Thus, the periodic update of dimensions in the data warehouse must involve only inserts and updates. Any logical deletions (e.g., where a customer ceases to be a customer) must be processed as updates in the data warehouse. It is important to know whether a customer still exists as a customer, but the customer record must remain in the database for the whole lifespan of the data warehouse or, at the very least, as long as there are fact table records that refer to the dimensional record.

Due to the fact that Type 1 is the simplest approach, it is often used as the default approach. Practitioners will sometimes adopt a Type 1 solution as a short-term expedient, where the application really requires a more complete solution, with the intention of providing proper support for time at a later stage in the project. Too often, the pressures of project budgets and implementation deadlines force changes to the scope of projects and the enhancements are abandoned . Sometimes, Type 1 is adopted due to inadequate analysis of the requirements with respect to time.

The Type 2 Approach

The second solution to slowly changing dimensions is called Type 2. Type 2 is a more complex solution than Type 1 and does attempt to faithfully record historical values of attributes by providing a form of version control. Type 2 changes are best explained with the use of an example. In the case study, the sales area in which a customer lives is subject to change when they move. There is a requirement to faithfully reflect regional sales performance over time. This means that the sales area prevailing at the time of the sale must be used when analyzing sales. If the Type 1 approach was used when recording changes to the sales area, the historical values will appear to have the same sales area as current values. A method is needed, therefore, that enables us to reflect history faithfully.

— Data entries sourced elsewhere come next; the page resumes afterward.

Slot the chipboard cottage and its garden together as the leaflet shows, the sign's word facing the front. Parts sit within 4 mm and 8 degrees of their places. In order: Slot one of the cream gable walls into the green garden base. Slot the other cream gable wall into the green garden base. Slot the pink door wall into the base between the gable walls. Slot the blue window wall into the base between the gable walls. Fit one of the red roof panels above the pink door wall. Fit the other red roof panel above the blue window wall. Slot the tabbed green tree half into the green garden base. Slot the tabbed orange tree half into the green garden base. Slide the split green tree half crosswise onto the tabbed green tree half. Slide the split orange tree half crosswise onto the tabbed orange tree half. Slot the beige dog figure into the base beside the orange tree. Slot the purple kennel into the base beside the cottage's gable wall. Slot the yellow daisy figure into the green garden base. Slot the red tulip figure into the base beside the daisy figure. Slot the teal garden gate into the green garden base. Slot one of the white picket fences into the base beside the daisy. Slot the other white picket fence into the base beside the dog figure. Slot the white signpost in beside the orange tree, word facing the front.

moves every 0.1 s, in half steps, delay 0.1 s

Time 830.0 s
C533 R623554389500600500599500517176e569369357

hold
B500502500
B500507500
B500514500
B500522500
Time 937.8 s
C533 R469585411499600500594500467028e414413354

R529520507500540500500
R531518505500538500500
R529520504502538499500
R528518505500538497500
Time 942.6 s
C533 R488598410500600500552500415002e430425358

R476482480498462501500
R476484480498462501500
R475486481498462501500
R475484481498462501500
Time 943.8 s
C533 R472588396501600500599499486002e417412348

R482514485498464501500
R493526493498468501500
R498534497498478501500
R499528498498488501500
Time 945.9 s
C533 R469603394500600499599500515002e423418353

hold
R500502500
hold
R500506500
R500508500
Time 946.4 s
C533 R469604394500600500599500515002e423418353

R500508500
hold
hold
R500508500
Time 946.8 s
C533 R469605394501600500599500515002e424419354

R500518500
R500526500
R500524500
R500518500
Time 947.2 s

The Type 2 method attempts to solve this problem by the creation of new records. Every time an attribute's value changes, if faithful recording of history is required, an entirely new record is created with all the unaffected attributes unchanged. Only the affected attribute is changed to reflect its new value. The obvious problem with this approach is that it would immediately compromise the uniqueness property of the primary key, as the new record would have the same key as the previous record. This can be turned into an advantage by the use of surrogate keys. A surrogate key is a system-generated identifier that introduces a layer of indirection into the model. It is a good practice to use surrogate keys in all the customer and dimensional data. The main reason for this is that the production key is subject to change whenever the company reorganizes its customers or products and that this would cause unacceptable disruption to the data warehouse if the change had to be carried through. It is better to create an arbitrary key to provide the property of uniqueness. So each time a new record is created, following a change to the value of an attribute, a new surrogate key is assigned to the record. Sometimes, a surrogate approach is forced upon us when we are attempting to integrate data from different source systems where the identifiers are not the same. There are two main approaches to assigning the value of the surrogate:

  1. The identifier is lengthened by a number of version digits. So a customer having an identifier of 1234 would subsequently have the identifier 1234001. After the first change, a new row would be created that would have an identifier of 1234002. The customer would now have two records in the dimension. Most of the attribute values would be the same. Only the attribute, or attributes, that had changed would be different.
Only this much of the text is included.